Come a dire che senza carità nessun Ascolto, ma l’ascolto non è qualità umana, non è qualità soggettuale. La qualificazione non attiene al soggetto.

Nelle ultime pagine delle Confessioni Agostino dice spesso che lui continua ad affidarsi a Dio attraverso le Sacre Scritture perché in essa c’è la Verità in quanto enigma.
Straordinariamente freudiano in questo, l’importanza del sogno è nella enigmaticità.

La risorsa degli umani è che l’enigma rimanga tale.
Così sebbene i volatili si moltiplichino sulla terra, è però dalle acque che traggono origine”…come intenderla? “Perché l’aria su cui si sostengono è nient’altro che acqua evaporata”…straordinario, puro rebus.

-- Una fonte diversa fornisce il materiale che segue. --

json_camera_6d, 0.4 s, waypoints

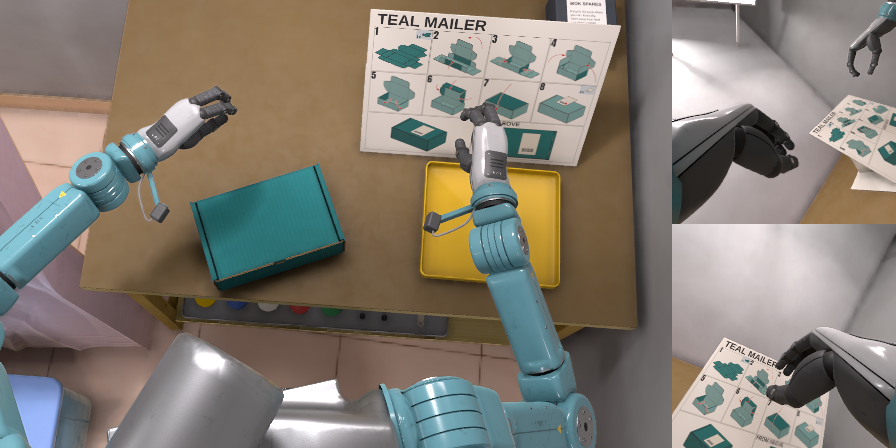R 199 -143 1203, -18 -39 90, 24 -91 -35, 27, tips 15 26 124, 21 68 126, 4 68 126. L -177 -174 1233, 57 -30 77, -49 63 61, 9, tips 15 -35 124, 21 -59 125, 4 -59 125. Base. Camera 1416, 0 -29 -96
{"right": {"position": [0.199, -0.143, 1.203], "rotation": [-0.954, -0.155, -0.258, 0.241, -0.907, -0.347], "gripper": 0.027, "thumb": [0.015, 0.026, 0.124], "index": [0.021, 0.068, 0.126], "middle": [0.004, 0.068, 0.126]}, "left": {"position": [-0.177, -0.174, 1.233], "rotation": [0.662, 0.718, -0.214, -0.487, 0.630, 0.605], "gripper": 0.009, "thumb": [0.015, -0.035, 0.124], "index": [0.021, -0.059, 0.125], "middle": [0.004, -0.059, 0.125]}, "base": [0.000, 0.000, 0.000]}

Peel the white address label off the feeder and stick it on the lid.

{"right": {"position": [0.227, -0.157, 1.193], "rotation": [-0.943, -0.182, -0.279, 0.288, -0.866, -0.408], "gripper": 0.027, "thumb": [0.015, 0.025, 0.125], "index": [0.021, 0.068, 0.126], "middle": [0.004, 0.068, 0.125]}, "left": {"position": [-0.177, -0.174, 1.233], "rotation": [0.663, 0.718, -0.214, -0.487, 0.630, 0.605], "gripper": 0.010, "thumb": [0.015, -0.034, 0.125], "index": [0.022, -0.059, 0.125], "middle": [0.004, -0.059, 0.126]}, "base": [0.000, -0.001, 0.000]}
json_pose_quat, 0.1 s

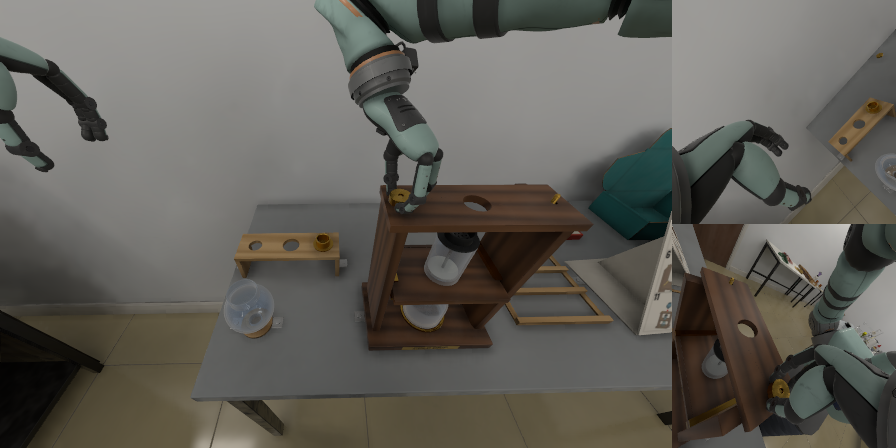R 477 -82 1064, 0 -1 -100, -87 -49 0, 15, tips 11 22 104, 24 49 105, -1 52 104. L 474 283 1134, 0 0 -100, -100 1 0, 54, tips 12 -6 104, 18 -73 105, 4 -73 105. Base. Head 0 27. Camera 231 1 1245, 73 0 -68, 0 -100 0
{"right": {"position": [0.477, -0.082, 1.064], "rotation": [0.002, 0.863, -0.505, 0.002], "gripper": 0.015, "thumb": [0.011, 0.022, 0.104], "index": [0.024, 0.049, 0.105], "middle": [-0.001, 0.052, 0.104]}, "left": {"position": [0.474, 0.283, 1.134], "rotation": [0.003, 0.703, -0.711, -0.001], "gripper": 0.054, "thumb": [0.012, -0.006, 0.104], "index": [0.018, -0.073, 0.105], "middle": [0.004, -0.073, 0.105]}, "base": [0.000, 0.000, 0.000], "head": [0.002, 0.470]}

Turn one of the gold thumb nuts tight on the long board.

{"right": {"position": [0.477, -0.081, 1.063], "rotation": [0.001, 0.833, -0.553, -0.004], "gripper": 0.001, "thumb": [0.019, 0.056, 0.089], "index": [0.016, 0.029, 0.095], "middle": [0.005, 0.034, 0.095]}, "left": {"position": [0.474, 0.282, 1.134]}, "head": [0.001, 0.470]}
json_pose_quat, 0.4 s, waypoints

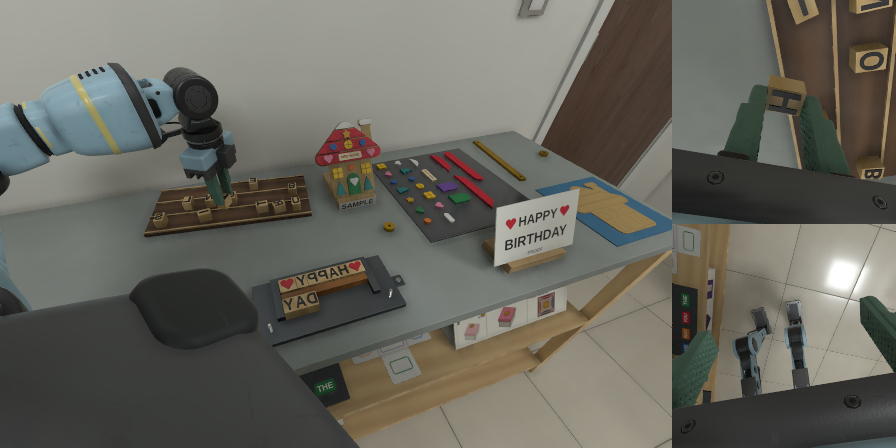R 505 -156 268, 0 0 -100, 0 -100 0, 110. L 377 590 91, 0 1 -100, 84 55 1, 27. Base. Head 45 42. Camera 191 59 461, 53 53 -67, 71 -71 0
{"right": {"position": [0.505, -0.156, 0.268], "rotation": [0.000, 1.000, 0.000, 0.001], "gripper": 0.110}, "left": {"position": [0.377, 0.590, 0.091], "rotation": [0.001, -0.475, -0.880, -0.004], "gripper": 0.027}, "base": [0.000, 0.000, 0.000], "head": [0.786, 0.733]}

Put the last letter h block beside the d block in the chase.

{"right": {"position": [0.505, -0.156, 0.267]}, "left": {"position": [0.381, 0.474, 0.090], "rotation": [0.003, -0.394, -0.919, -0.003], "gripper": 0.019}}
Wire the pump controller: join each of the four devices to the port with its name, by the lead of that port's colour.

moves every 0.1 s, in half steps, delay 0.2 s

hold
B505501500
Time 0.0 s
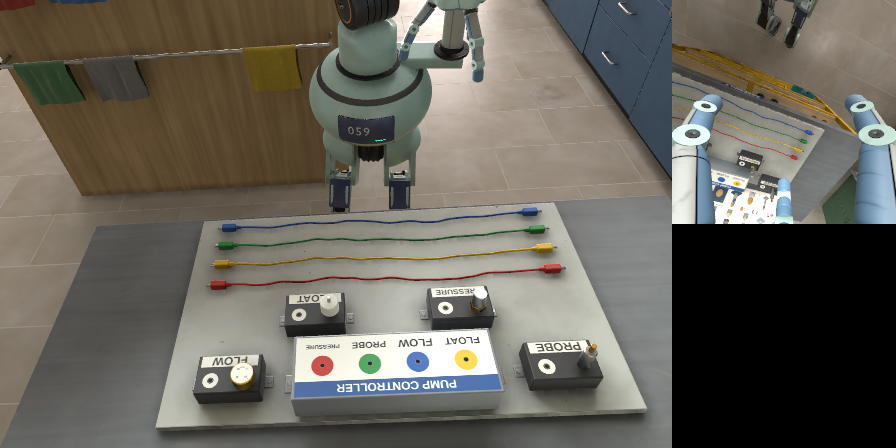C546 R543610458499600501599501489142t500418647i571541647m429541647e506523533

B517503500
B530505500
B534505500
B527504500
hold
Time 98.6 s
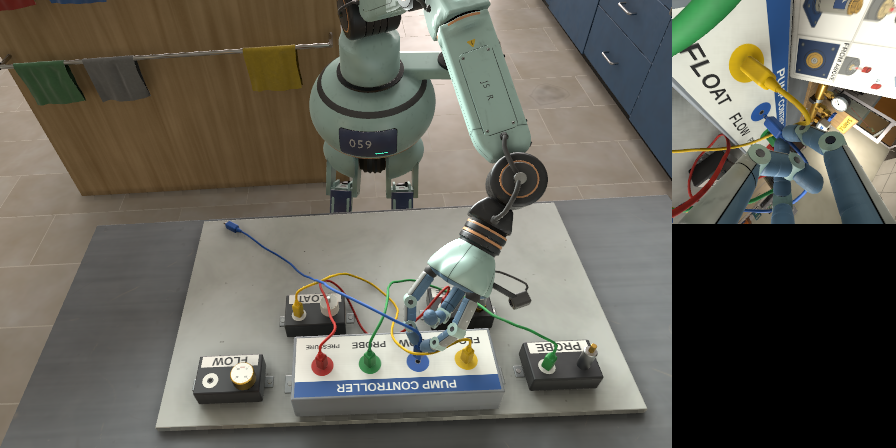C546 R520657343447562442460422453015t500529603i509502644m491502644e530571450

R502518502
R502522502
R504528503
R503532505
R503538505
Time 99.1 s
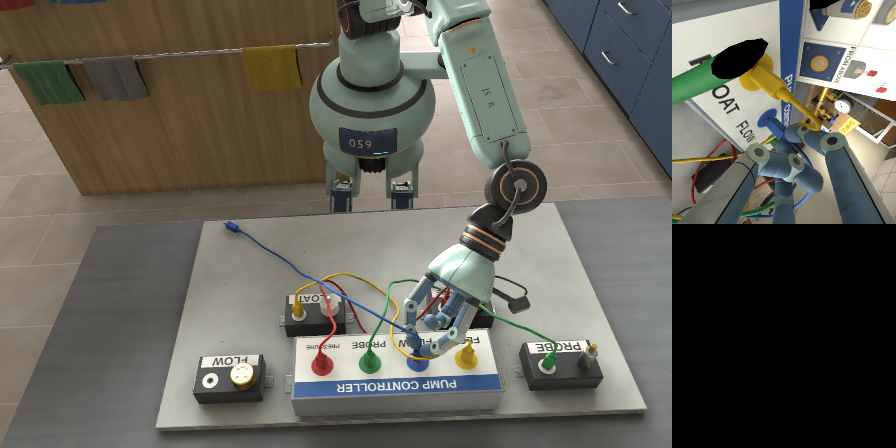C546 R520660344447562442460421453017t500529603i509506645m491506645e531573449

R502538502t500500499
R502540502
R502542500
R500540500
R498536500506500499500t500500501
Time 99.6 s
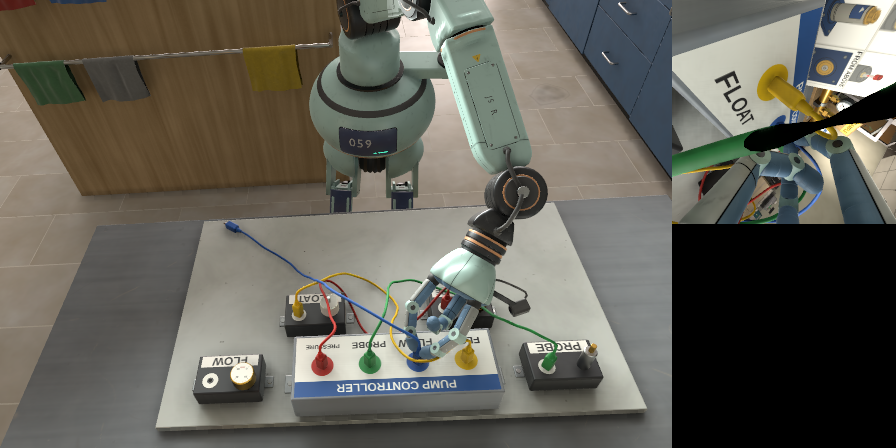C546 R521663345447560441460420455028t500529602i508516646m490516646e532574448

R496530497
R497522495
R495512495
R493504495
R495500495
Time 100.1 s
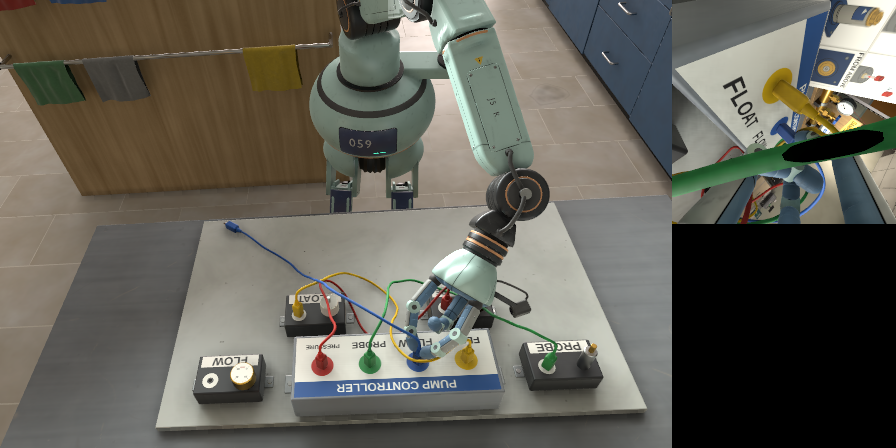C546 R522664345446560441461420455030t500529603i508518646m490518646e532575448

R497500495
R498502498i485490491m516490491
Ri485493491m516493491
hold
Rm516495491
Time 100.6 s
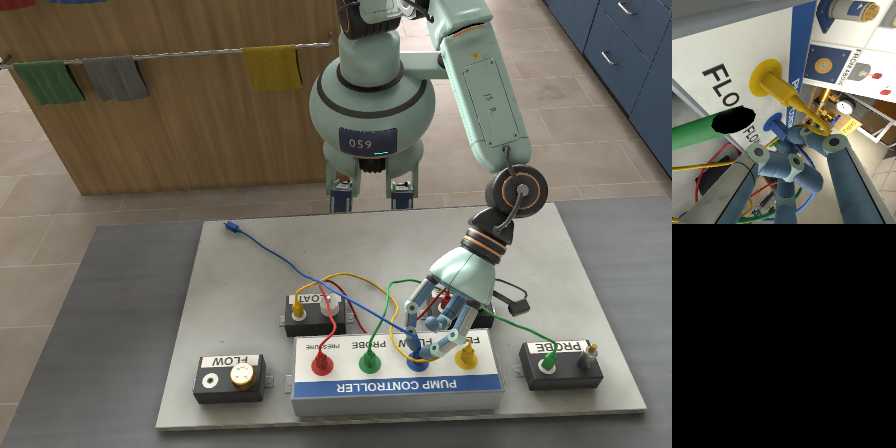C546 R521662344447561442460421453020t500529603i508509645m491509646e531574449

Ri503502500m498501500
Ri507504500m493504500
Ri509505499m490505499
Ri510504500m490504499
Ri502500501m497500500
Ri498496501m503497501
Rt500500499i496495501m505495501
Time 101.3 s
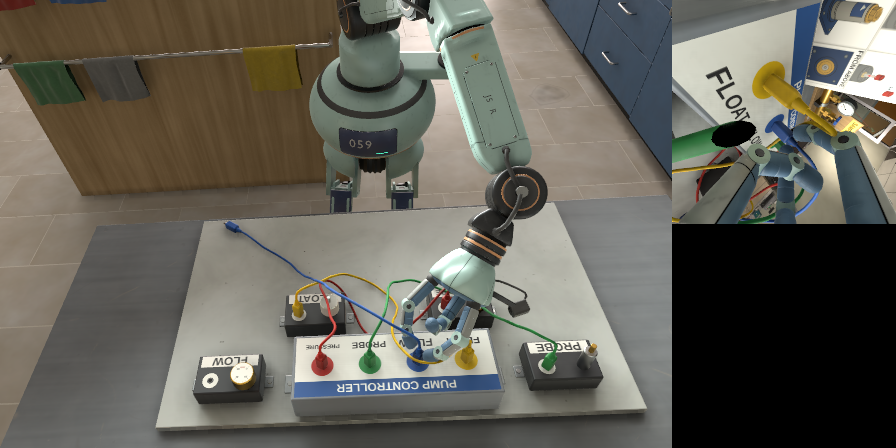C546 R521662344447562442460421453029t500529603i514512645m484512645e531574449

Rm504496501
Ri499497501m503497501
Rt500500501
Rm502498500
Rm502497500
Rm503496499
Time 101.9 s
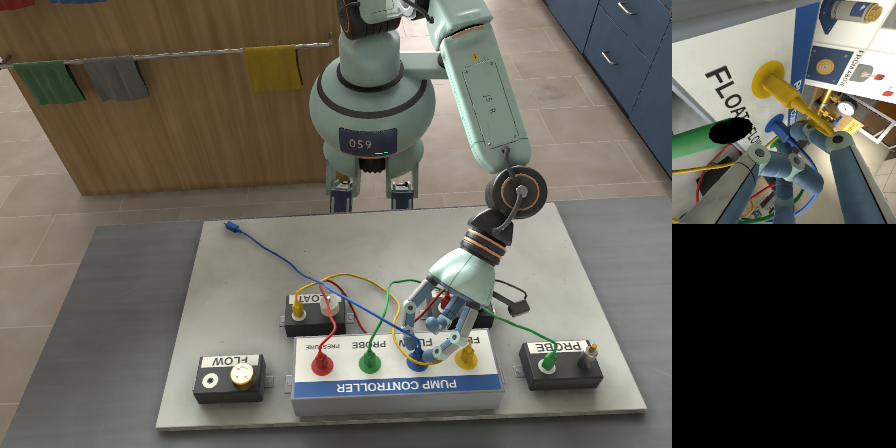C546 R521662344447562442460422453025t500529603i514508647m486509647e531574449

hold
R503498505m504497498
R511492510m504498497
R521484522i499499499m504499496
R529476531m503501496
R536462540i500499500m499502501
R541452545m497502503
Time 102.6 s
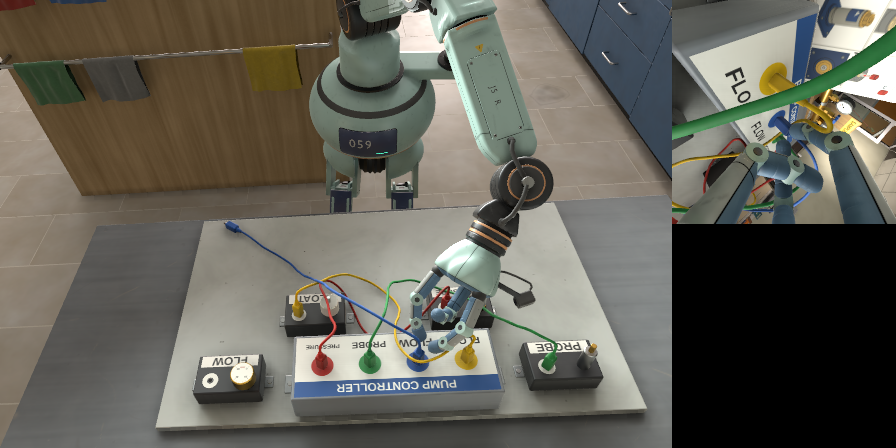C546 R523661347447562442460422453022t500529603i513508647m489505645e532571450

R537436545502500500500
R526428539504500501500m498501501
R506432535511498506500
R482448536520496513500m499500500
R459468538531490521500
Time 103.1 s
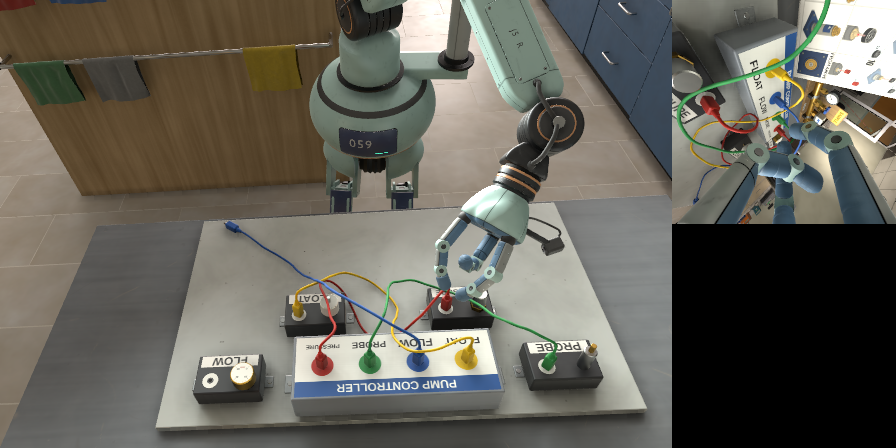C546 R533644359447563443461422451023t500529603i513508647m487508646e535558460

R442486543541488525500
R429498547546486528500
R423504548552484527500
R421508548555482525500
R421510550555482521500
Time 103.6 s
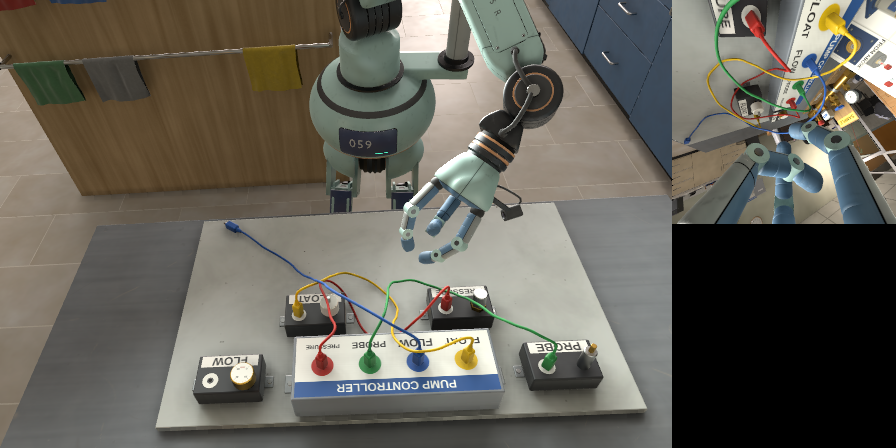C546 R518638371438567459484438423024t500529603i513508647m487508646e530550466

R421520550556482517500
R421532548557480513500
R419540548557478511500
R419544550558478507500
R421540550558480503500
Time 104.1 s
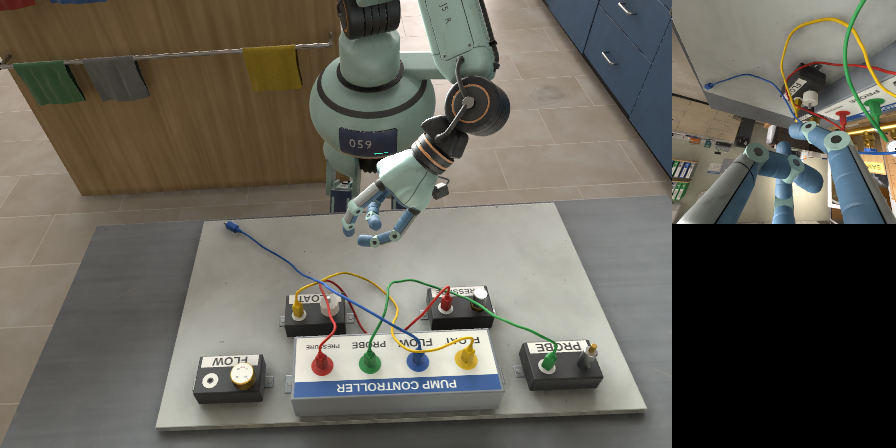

E così la giustizia potrà mica mai essere la giusta interpretazione, la giusta versione dei fatti per stabilire chi ha ragione, chi è il colpevole, qual’è la pena che deve pagare?
Si vuol dire che giudica delle cose ove ha pure potere di correzione”…un sintomo, una ripetizione, una caratteristica potrà mica cambiare se non presa in una giusta scrittura.

In Agostino, in psicanalisi, la questione è quella della scrittura, della scrittura non umana, della scrittura giusta, della poesia, del compimento, della cifra.

Gli ebrei lo hanno colto molto bene, non c’è il comportamento giusto o sbagliato secondo la legge già scritta, il giusto è colui che ha colto ciò che era giusto fare, nell’occorrenza, nell’istante.

E la Giustizia, l’Ascolto, la Fede non sono virtù soggettive, individuali, ma procedono dalla relazione.

Agostino riferisce tutto a Dio, noi parliamo della complessità della Parola Originaria, in cui anche l’Amore non prevede un destinatario e un destinatore.

La psicanalisi non è un gioco di ruoli.

La fede dell’analista è forte perché sempre debole, ha bisogno del dispositivo per alimentarsi.

Altrimenti come dice Agostino riprendendo San Paolo: “Proclamandosi saggi si resero stolti”.

Da questo preambolo emerge che la psicanalisi è diritto quando è dispositivo, perché le cose si scrivano e si facciano giustamente, sentendo eticamente ciò che occorre fare, ed emerge come non possa difendere ella nessuno e tanto meno essere difesa, perché si fonda sulla provocazione rispetto a soggettuali rappresentazioni giuridiche e sull’imperituro rilancio dell’Enigma.

Il testo e la favola di Agostino come manifesto, a manifestare il rilancio di un dispositivo per integrare nel viaggio culturale, artistico, imprenditoriale, chi è debole nella fede.